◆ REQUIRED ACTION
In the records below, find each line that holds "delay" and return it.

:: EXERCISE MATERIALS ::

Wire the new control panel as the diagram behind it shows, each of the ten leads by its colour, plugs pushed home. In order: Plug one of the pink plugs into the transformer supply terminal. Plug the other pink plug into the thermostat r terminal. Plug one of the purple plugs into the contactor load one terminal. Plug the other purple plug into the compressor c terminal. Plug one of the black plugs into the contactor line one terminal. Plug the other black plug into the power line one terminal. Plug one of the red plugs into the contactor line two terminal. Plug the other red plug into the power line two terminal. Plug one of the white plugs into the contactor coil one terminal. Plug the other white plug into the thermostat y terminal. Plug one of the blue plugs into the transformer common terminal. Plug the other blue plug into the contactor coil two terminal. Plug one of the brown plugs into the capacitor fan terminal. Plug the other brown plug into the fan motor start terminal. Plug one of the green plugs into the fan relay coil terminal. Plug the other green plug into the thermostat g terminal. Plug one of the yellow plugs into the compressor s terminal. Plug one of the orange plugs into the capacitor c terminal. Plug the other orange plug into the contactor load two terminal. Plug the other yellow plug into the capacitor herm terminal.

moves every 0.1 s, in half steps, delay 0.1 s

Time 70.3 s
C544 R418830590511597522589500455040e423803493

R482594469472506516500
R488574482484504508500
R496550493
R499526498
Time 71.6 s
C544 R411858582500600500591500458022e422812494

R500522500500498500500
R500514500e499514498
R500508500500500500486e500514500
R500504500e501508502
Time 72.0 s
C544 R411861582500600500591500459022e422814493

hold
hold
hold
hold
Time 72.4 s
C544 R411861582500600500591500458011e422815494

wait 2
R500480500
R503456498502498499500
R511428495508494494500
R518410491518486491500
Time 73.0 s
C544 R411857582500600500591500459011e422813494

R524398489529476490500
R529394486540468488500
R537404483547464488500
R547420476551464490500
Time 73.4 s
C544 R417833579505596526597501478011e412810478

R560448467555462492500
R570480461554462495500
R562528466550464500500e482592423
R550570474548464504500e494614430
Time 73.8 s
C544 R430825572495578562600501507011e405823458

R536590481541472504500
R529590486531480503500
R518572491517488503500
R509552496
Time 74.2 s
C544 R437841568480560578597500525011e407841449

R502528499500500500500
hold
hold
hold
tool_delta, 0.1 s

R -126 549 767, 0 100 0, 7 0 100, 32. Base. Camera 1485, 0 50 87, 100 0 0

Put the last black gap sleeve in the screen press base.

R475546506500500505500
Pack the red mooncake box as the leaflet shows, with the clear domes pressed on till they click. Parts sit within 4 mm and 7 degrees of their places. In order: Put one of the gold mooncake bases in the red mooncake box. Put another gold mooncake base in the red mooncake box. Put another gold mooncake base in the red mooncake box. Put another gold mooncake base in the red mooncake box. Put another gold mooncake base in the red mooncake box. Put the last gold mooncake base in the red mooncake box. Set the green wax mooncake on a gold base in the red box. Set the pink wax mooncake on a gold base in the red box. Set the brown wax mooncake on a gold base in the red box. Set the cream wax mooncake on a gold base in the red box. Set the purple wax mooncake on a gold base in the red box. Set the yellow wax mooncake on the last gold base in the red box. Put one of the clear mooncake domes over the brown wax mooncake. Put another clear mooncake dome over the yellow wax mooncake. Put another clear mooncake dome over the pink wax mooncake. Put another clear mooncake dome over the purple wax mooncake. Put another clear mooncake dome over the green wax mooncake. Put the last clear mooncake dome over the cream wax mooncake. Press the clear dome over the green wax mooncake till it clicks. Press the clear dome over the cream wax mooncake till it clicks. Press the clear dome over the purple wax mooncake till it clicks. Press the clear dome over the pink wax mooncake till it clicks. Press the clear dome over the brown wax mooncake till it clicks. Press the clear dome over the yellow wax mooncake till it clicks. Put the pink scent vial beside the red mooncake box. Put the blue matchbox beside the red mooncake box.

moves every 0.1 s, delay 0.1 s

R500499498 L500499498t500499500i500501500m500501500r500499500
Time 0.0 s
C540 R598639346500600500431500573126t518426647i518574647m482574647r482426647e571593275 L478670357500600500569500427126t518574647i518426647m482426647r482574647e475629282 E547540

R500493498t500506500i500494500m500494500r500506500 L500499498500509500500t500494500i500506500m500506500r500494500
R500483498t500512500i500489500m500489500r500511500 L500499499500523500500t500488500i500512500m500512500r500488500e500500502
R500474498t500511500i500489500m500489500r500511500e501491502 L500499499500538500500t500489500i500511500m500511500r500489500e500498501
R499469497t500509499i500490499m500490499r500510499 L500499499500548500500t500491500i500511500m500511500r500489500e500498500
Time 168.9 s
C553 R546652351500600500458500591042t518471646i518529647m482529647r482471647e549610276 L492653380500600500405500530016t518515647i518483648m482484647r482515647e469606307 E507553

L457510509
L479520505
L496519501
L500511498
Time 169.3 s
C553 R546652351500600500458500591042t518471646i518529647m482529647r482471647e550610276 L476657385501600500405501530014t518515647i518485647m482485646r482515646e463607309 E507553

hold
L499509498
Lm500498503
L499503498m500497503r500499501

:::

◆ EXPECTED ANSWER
moves every 0.1 s, in half steps, delay 0.1 s
moves every 0.1 s, delay 0.1 s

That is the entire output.